Musing on the oddities emanating from my own mouth these days:

"kitty doesn't go in the oven"

"go be patient somewhere else"

"you can have more food the next time you eat sweety"

"run with scissors after you clean your room"

"did you just say 'coochie time time'?"

"please abstain from hugging papa's leg until you have successfully removed all the applesauce from your person." [yeah, I really talk to my kids this way]

[insert bizarre parental trick of the tongue-mind here]

Some friends appear when providence calls upon them to perform, sometimes these angels are devils temporarily gifted wings and a mission, sometimes these momentary angels take the form of total strangers, new lovers, a man from out of town, a new customer, a fresh face at the drive-through bank window.

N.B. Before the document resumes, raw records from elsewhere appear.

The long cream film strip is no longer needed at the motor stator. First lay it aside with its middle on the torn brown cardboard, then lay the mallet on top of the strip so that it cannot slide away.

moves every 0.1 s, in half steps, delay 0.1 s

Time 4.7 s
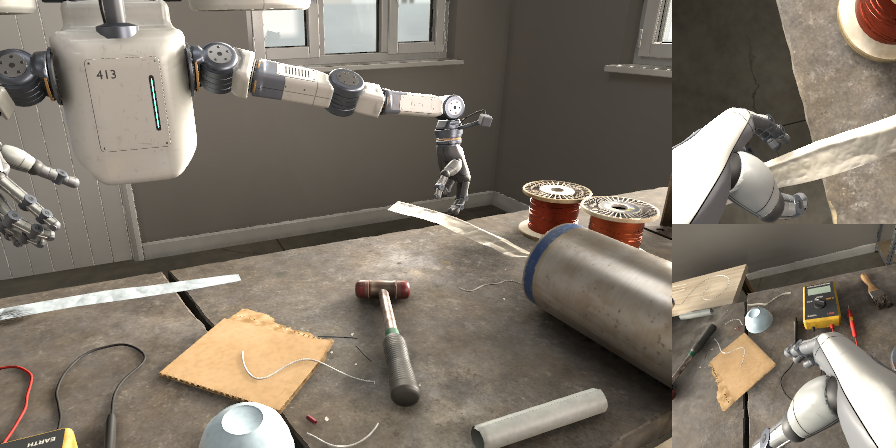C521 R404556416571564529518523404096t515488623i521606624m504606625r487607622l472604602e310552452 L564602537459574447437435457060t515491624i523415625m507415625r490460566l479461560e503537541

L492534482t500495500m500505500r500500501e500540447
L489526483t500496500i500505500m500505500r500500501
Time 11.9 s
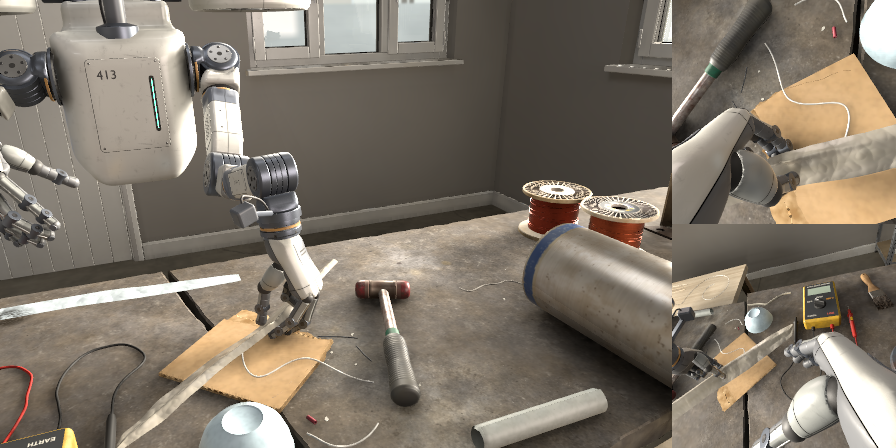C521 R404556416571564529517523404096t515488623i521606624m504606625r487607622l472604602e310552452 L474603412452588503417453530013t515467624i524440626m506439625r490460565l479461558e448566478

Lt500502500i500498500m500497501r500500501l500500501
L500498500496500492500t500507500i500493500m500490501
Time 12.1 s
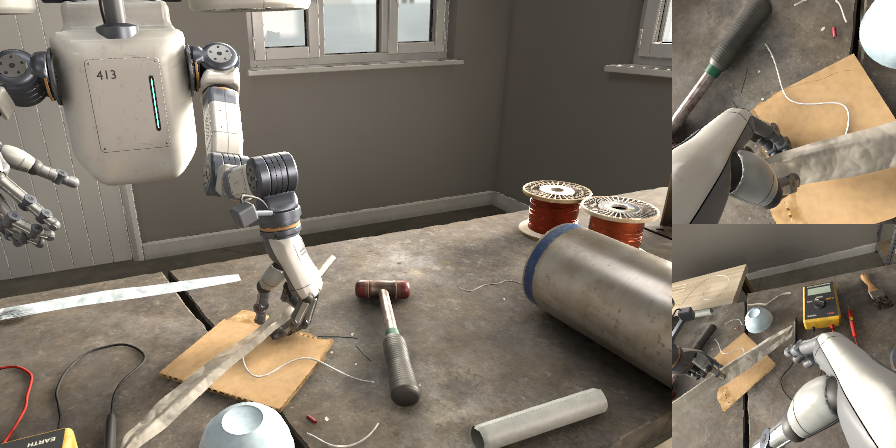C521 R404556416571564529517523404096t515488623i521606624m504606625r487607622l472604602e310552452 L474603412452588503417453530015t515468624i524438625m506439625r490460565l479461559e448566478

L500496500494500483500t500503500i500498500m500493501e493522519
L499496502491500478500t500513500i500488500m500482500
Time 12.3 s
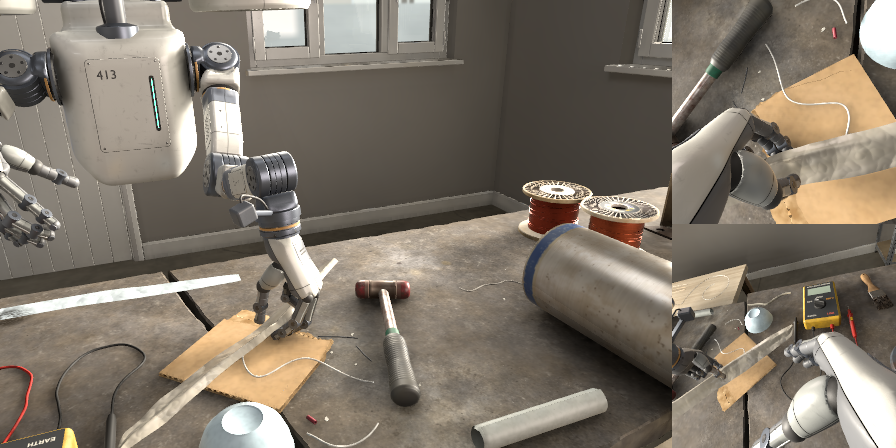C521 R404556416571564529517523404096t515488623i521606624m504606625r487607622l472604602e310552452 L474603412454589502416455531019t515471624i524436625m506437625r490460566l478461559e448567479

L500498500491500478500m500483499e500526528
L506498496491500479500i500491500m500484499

Their presence reminds us that our actions and emotions are worthwhile and admirable. Their touch reassures us that we are human, manifold, sexual, real.
Their wings beating against the windowpane makes us dream in staggered instances, little polaroids of yesterdays and tomorrows, dream-smells more real than their very impetus.

I sweat beside my woodstove, currently cooking at slightly over 700 degrees farenheit, my visions of the future bleeding out my awkward grins that should be tears as I sit alone in a house I call a home.